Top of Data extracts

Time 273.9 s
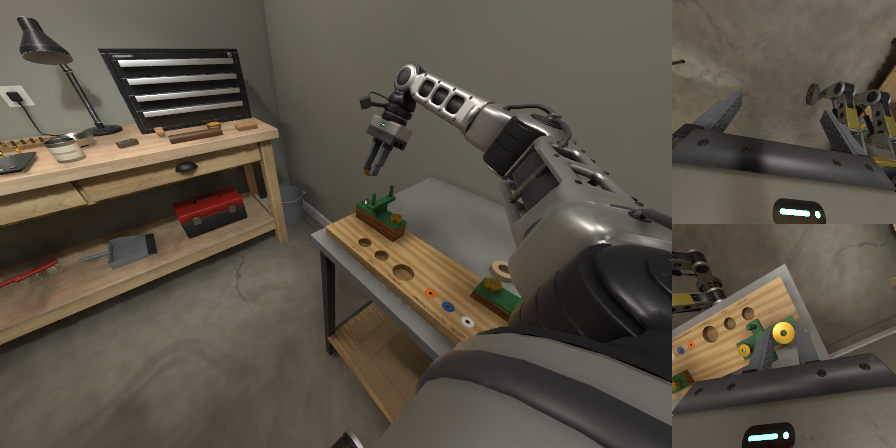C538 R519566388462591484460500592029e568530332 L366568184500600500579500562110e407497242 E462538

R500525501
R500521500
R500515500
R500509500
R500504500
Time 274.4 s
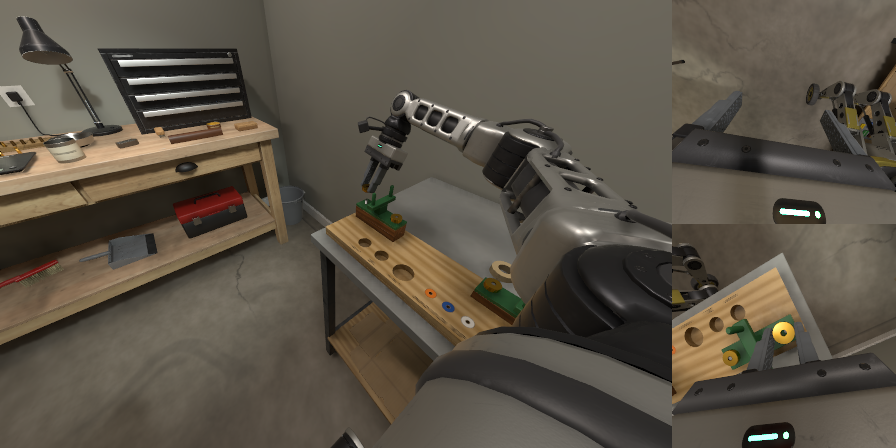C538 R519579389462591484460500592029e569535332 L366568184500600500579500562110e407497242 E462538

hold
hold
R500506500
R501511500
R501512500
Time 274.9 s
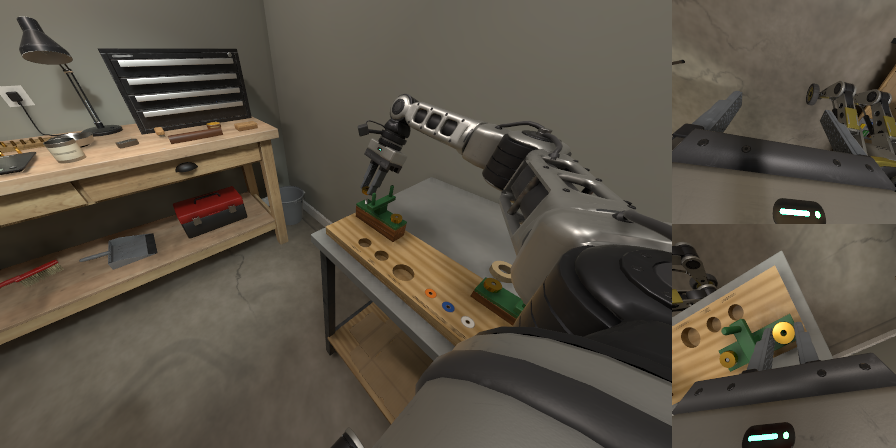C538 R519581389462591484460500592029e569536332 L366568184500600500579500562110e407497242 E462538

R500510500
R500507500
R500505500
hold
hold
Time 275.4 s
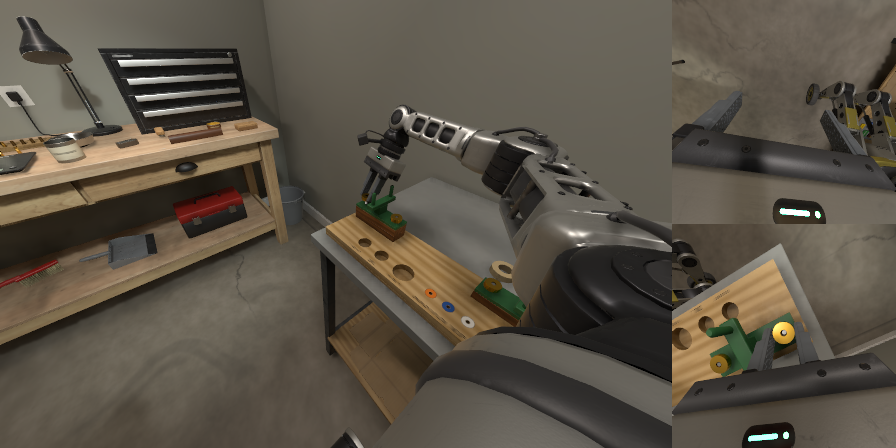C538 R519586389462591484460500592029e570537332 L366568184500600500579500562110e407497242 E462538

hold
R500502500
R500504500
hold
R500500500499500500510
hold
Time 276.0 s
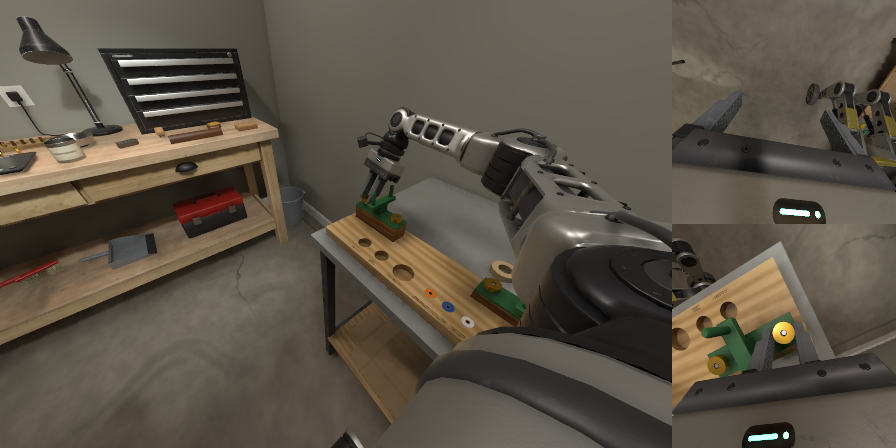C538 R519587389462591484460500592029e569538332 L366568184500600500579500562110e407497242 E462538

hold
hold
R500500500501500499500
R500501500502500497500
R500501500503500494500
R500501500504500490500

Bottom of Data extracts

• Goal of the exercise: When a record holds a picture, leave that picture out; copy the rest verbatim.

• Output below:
Time 273.9 s
C538 R519566388462591484460500592029e568530332 L366568184500600500579500562110e407497242 E462538

R500525501
R500521500
R500515500
R500509500
R500504500
Time 274.4 s
C538 R519579389462591484460500592029e569535332 L366568184500600500579500562110e407497242 E462538

hold
hold
R500506500
R501511500
R501512500
Time 274.9 s
C538 R519581389462591484460500592029e569536332 L366568184500600500579500562110e407497242 E462538

R500510500
R500507500
R500505500
hold
hold
Time 275.4 s
C538 R519586389462591484460500592029e570537332 L366568184500600500579500562110e407497242 E462538

hold
R500502500
R500504500
hold
R500500500499500500510
hold
Time 276.0 s
C538 R519587389462591484460500592029e569538332 L366568184500600500579500562110e407497242 E462538

hold
hold
R500500500501500499500
R500501500502500497500
R500501500503500494500
R500501500504500490500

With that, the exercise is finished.